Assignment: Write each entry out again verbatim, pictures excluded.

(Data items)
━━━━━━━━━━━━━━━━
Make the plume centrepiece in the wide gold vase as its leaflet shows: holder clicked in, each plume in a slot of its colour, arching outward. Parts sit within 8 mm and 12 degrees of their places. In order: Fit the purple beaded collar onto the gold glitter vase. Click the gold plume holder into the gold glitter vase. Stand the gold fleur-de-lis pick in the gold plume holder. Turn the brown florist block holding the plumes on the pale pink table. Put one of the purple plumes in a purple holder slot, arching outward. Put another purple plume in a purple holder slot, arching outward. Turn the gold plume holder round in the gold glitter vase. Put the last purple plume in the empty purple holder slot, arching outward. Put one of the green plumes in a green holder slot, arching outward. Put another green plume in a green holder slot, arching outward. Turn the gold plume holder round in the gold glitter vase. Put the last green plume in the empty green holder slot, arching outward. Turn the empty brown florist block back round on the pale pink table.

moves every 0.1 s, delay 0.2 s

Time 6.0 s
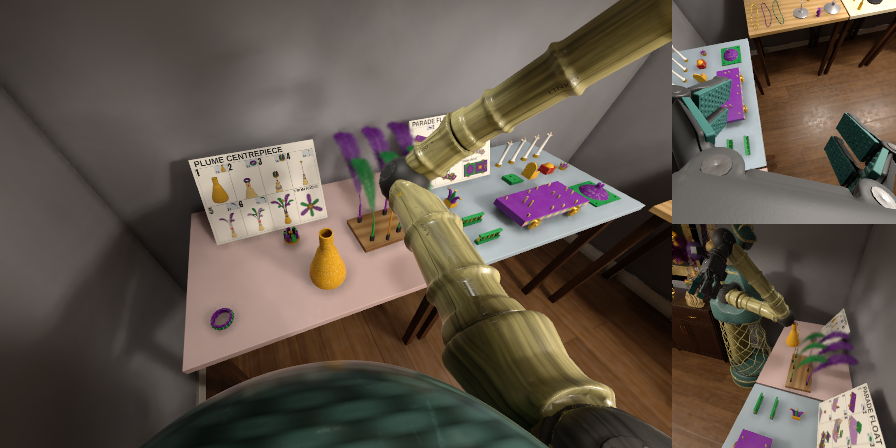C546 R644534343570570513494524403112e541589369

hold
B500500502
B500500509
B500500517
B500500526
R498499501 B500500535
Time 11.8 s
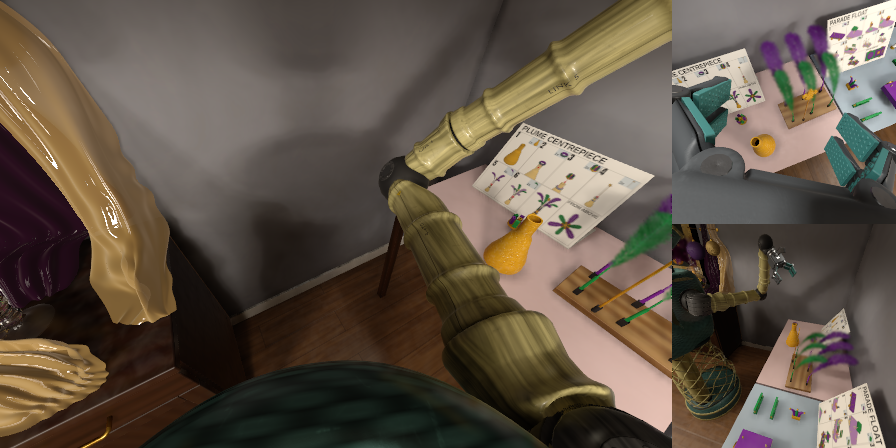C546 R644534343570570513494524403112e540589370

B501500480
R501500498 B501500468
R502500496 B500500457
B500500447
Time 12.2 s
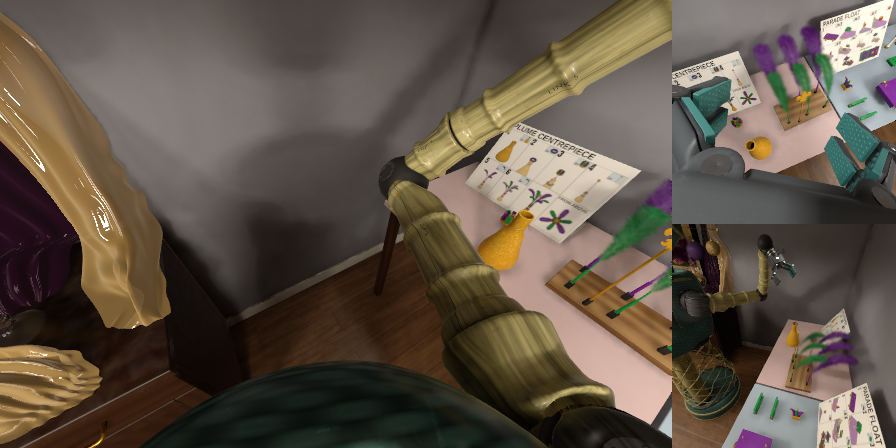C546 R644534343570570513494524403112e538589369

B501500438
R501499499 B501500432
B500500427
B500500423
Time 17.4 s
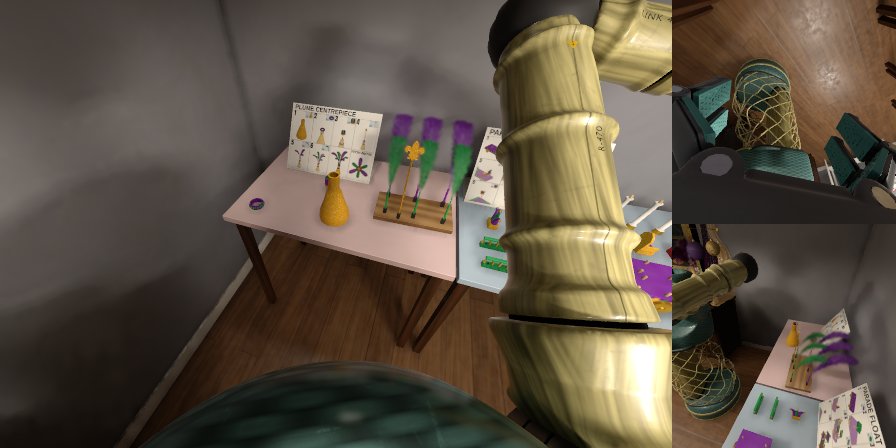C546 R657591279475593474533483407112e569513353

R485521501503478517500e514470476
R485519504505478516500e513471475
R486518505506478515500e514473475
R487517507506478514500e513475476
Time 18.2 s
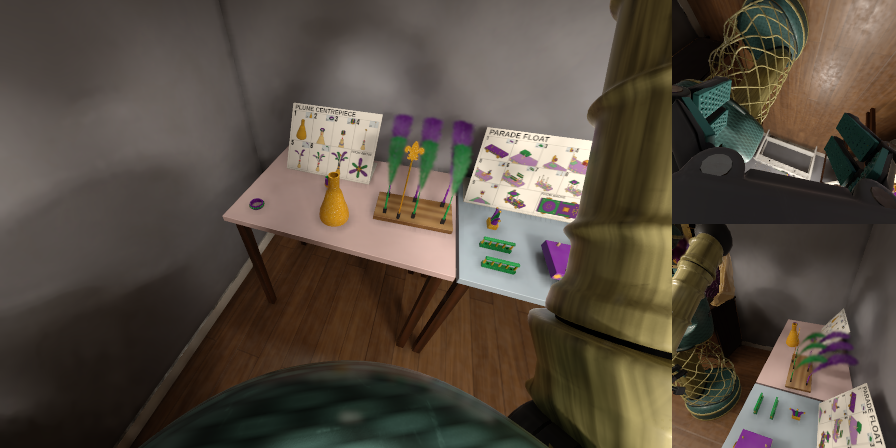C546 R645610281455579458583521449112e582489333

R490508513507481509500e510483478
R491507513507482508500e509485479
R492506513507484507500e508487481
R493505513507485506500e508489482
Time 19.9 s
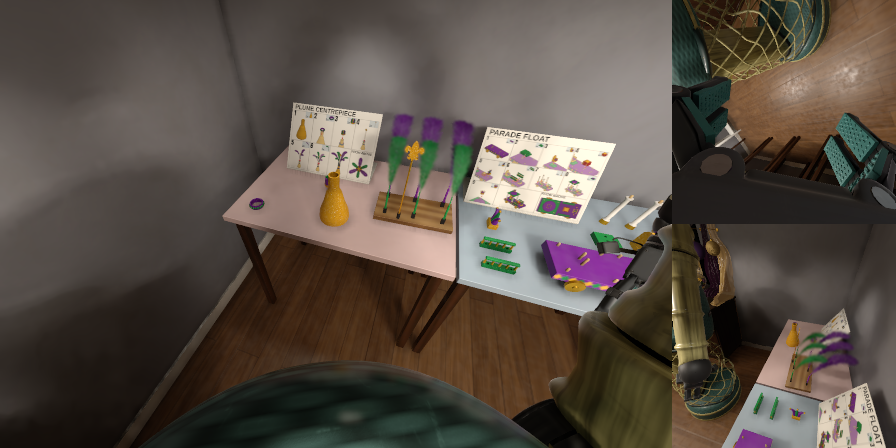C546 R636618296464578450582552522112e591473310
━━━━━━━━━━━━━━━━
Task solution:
Make the plume centrepiece in the wide gold vase as its leaflet shows: holder clicked in, each plume in a slot of its colour, arching outward. Parts sit within 8 mm and 12 degrees of their places. In order: Fit the purple beaded collar onto the gold glitter vase. Click the gold plume holder into the gold glitter vase. Stand the gold fleur-de-lis pick in the gold plume holder. Turn the brown florist block holding the plumes on the pale pink table. Put one of the purple plumes in a purple holder slot, arching outward. Put another purple plume in a purple holder slot, arching outward. Turn the gold plume holder round in the gold glitter vase. Put the last purple plume in the empty purple holder slot, arching outward. Put one of the green plumes in a green holder slot, arching outward. Put another green plume in a green holder slot, arching outward. Turn the gold plume holder round in the gold glitter vase. Put the last green plume in the empty green holder slot, arching outward. Turn the empty brown florist block back round on the pale pink table.

moves every 0.1 s, delay 0.2 s

Time 6.0 s
C546 R644534343570570513494524403112e541589369

hold
B500500502
B500500509
B500500517
B500500526
R498499501 B500500535
Time 11.8 s
C546 R644534343570570513494524403112e540589370

B501500480
R501500498 B501500468
R502500496 B500500457
B500500447
Time 12.2 s
C546 R644534343570570513494524403112e538589369

B501500438
R501499499 B501500432
B500500427
B500500423
Time 17.4 s
C546 R657591279475593474533483407112e569513353

R485521501503478517500e514470476
R485519504505478516500e513471475
R486518505506478515500e514473475
R487517507506478514500e513475476
Time 18.2 s
C546 R645610281455579458583521449112e582489333

R490508513507481509500e510483478
R491507513507482508500e509485479
R492506513507484507500e508487481
R493505513507485506500e508489482
Time 19.9 s
C546 R636618296464578450582552522112e591473310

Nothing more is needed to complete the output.